Потому что Кемал-бабай – азис, святой.
Кохтебель, быстро растущий курорт на пути из Феодосии в Отузы, лет сорок назад представлял из себя болгаро-татарскую деревушку, а до переселения сюда болгар находился в руках татар. Последних в настоящее время осталось всего несколько семейств, и они уже не в силах поддержать разрушающуюся мечеть. Кохтебель лежит у подножия Карадага, на одной из вершин которого указывают святую могилу. Об этой могиле упоминает академик Паллас в путешествии по Крыму в 1793–1794 годах. Он говорит и о поклонении этой могиле со стороны татар. И в наши дни привозят сюда больных даже из дальних деревень в надежде на исцеление у могилы праведного человека, азиса.
Признание азисом совершается обыкновенно после того, как несколько почтенных лиц удостоверят, что видели на могиле зеленоватый свет и что чудеса исцеления имели место в действительности. Мурза – сокращенное и несколько видоизмененное арабско-персидское эмир-задэ, эмирович. Популярный титул мирзадэ пережил все другие почетные приставки к именам татар знатного происхождения и дошел до нашего времени как мурза или мурзак. По переходе в русское подданство мурзаки были признаны потомственными дворянами. Еще в 70-х годах в Кохтебеле жили местные помещики – мурзаки. Имам – священник.
Легенда о Кемал-бабае хорошо известна всем окрестным татарам.
Тихий звон
Пасхальная ночь в Карадаге
Сказание о Карадагском монастыре, не имевшем по бедности колоколов, и о звоне св. Стефана, который услышали с моря, когда правитель страны Анастас освободил невинно осужденного, живет поныне среди рыбаков.

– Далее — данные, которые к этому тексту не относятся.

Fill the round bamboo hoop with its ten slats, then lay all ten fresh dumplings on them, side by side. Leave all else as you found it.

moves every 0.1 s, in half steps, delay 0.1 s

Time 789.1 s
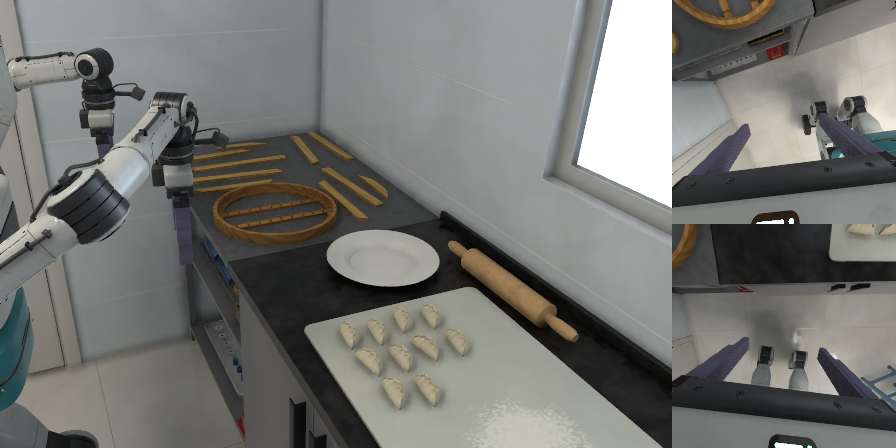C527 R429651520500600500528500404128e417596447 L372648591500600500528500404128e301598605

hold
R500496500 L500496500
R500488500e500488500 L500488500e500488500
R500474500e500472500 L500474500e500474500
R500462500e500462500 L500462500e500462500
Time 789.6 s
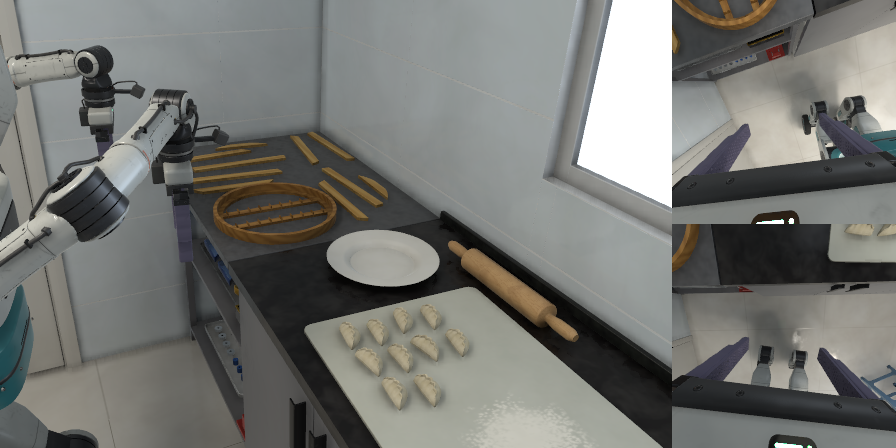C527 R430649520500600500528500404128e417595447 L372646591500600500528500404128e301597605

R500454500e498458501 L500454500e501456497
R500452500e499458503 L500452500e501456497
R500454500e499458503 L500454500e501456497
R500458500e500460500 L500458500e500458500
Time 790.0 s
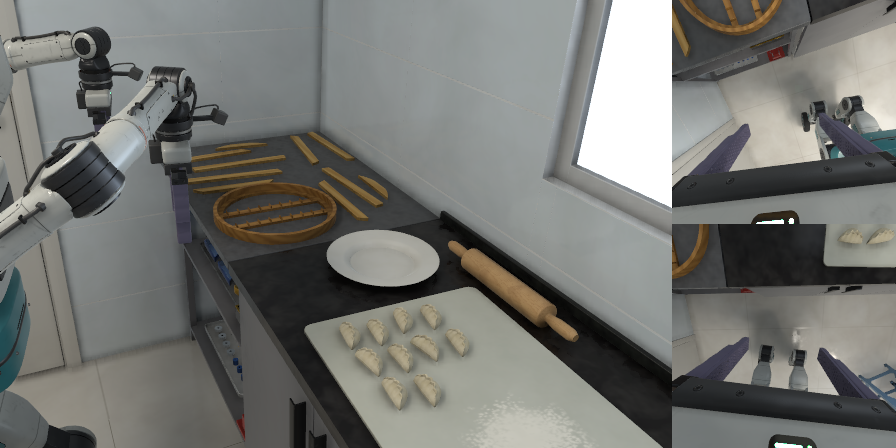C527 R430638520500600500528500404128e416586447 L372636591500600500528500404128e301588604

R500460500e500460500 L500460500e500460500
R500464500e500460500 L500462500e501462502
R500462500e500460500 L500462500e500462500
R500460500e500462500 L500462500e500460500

Отвесными скалами и пропастями надвинулся Карадаг на беспокойное море, хотел задавить его своей тяжестью и засыпать тысячью подводных камней.
Как разъяренная бросается волна к подножью горного великана, белой пеной вздымается на прибрежные скалы и, в бессилии проникнуть в жилище земли, сбегает в морские пучины.

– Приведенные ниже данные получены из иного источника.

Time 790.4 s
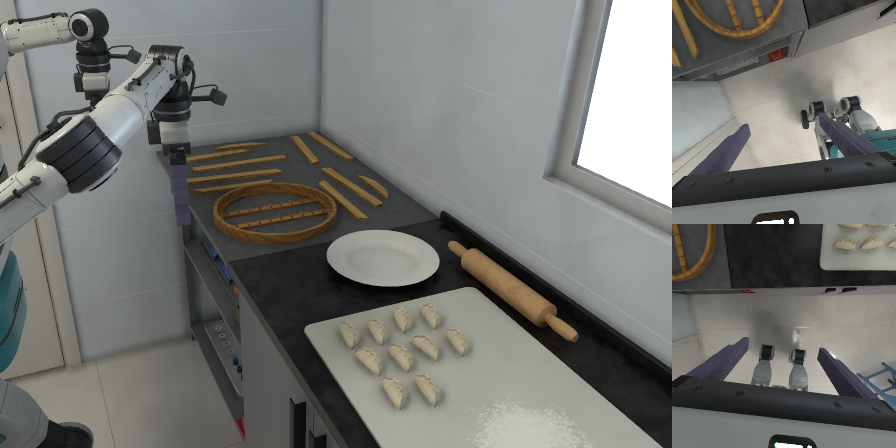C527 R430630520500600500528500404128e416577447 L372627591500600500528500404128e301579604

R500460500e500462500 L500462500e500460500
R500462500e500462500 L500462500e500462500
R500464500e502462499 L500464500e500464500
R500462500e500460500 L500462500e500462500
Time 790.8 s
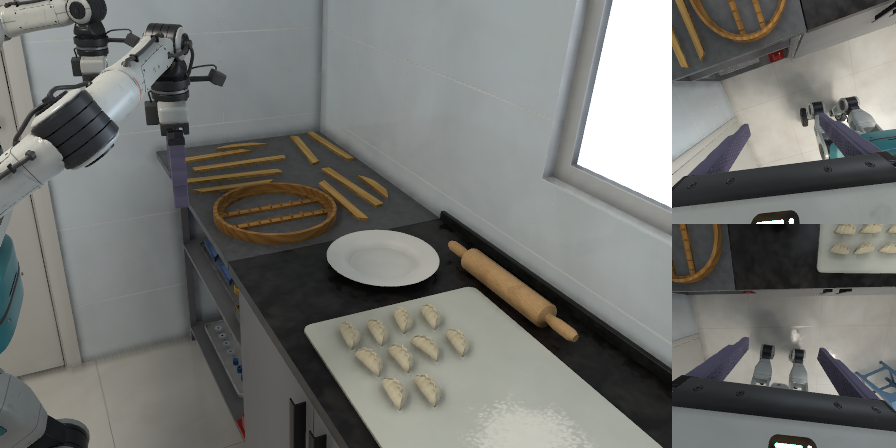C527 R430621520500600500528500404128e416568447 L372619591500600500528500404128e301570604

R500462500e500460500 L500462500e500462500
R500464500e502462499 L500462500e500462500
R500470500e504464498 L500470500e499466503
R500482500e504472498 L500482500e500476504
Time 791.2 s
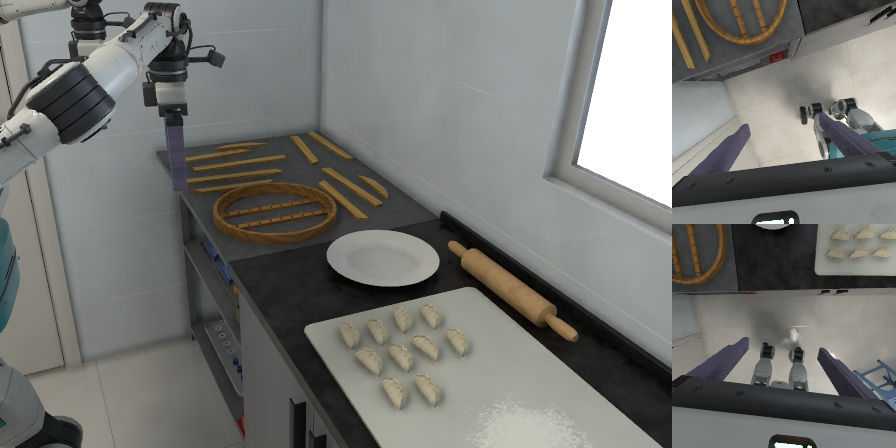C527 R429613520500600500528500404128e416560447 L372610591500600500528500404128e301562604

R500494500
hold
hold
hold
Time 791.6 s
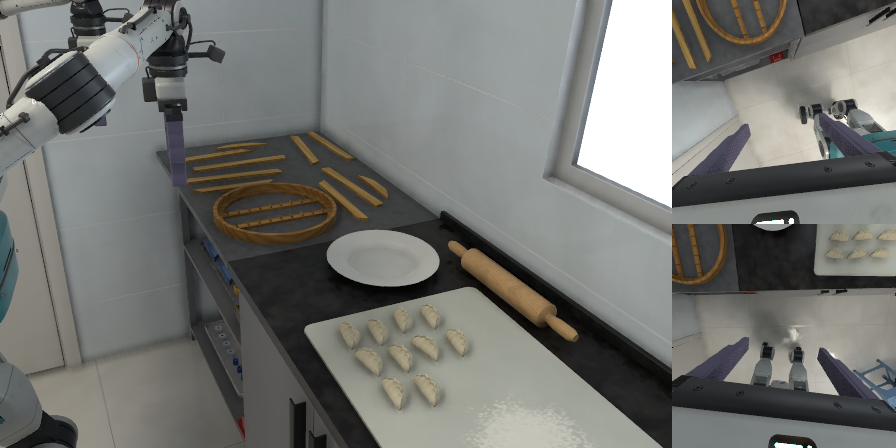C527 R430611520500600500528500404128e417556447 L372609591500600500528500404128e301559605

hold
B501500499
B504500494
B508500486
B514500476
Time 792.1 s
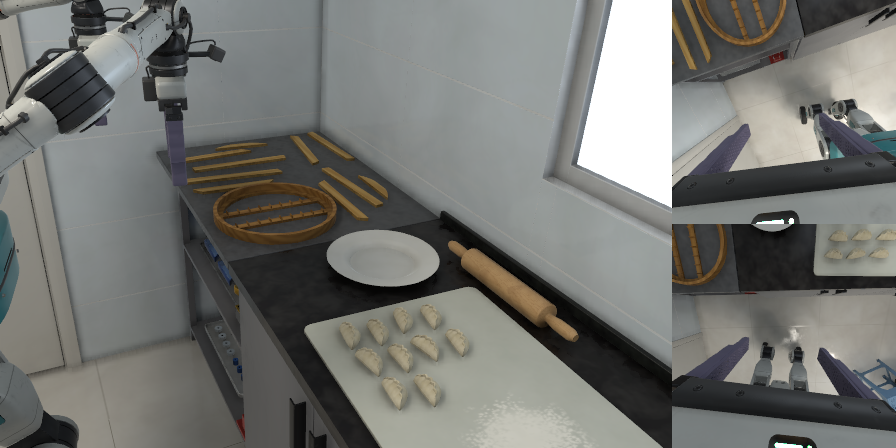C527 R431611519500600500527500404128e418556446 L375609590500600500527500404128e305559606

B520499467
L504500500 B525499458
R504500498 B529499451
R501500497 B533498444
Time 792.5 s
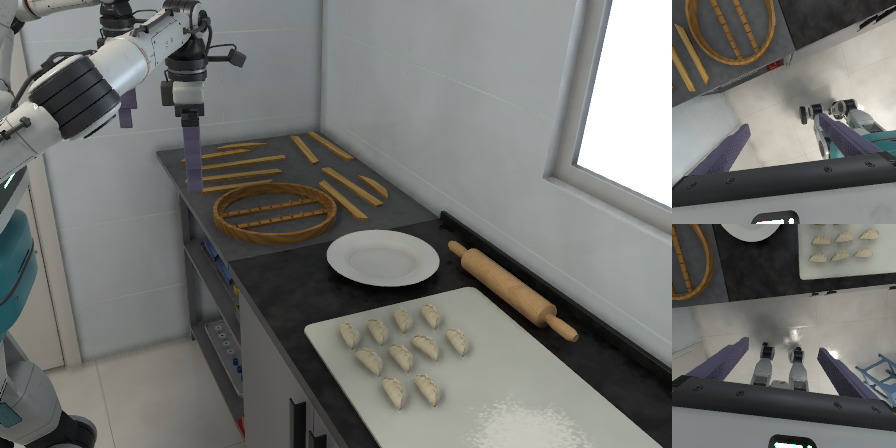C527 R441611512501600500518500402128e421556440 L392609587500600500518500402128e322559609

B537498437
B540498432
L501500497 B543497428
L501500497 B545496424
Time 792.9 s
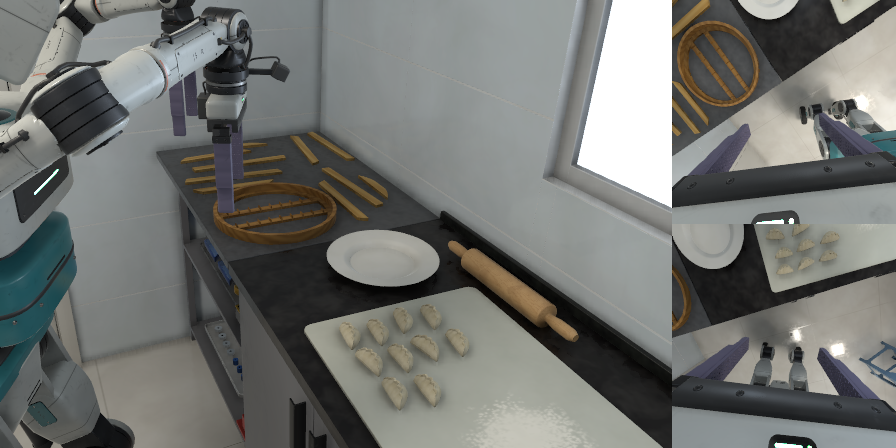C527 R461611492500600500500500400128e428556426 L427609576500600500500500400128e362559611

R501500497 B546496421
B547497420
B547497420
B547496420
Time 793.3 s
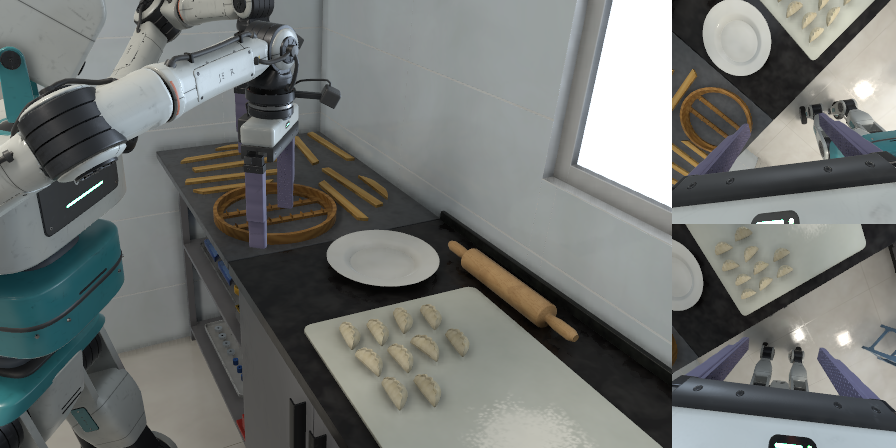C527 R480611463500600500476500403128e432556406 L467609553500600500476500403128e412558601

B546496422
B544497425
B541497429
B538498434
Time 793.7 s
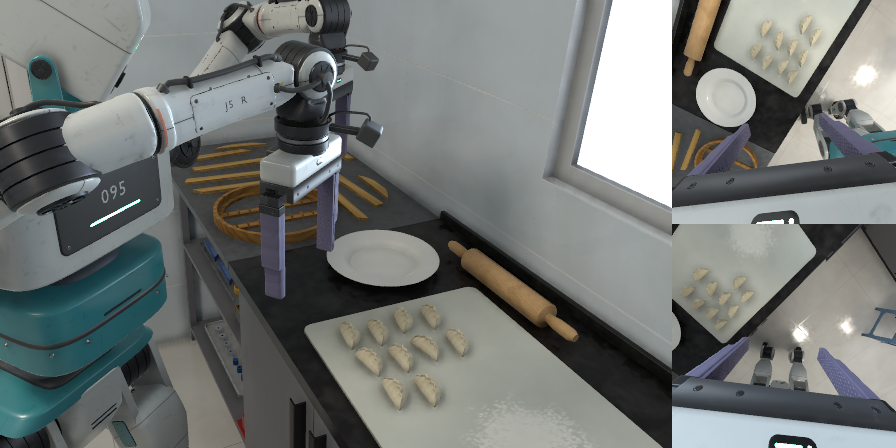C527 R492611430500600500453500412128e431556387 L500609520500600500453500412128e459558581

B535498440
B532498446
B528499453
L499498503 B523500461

Дышит мощью борьбы суровый Карадаг, гордой песней отваги шумят черные волны, красота тихой глади редко заглянет в изгиб берегов.
Только там, где зеленым откосом сползает ущелье к заливу, чаще веет миром покоя, светлей глубина синих вод, манит негой и лаской приветливый берег.
Обвил виноград в этом месте серые камни развалин древнего храма, желтый шиповник смешался с пунцовым пионом, и широкий орех тенит усталого прохладой в знойный день.
В светлые ночи встают из развалин виденья давних лет; церковная песнь чудится в легком движении отлива; точно серебрится в лунных лучах исчезнувший крест.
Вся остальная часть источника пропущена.